Atendimento em cadeiras pelos corredores
A secretária de Saúde, Nicole Cipriano, destacou que, mesmo com a abertura desses novos leitos, ainda não será suprida a necessidade da demanda da cidade. “Já temos pessoas sendo atendidas em macas e cadeiras pelos corredores do hospital. A nossa realidade é a mesma dos grandes centros, e se o friburguense não mudar a sua rotina de hábitos, a situação será devastadora e em pouquíssimo tempo”. A secretária disse também que a UPA já está atendendo com a sua capacidade máxima de lotação. “A situação é muito séria”, afirmou.
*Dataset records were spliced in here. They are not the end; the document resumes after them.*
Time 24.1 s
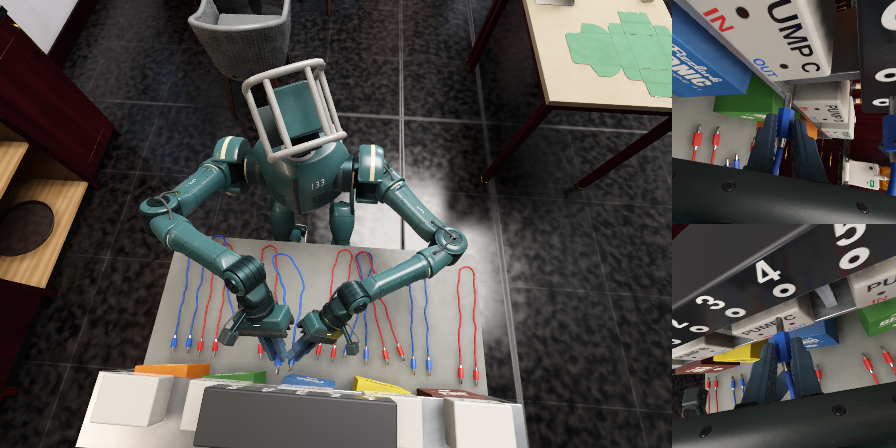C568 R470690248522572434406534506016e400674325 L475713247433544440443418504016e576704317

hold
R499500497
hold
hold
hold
De acordo com o Núcleo Interno Regulatório do hospital, já existem pacientes de UTI na iminência de serem regulados pelo estado, ou seja, friburguenses que precisarem de internação em UTI correm o risco de não conseguirem vagas no município e serem encaminhados para qualquer outra cidade onde haja leito vago no estado.
Sobre os 30 respiradores sem uso, a Secretaria Municipal de Saúde voltou a alegar dificuldades para encontrar profissionais especializados para atuarem no setor, o que impossibilita prever uma data para início de operação dos equipamentos.
“Nós estamos vivenciando o pior momento da pandemia. O vírus já sofreu algumas mutações que ainda são desconhecidas e torna mais grave a situação. Então, o momento é de cautela e precaução. Precisamos que o friburguense se conscientize do seu papel enquanto sociedade, pois, por mais que o poder público faça a sua parte, a responsabilidade deve ser repartida por todos. Os números mostram que o sistema de saúde pública da cidade está prestes a colapsar”, alertou Nicole.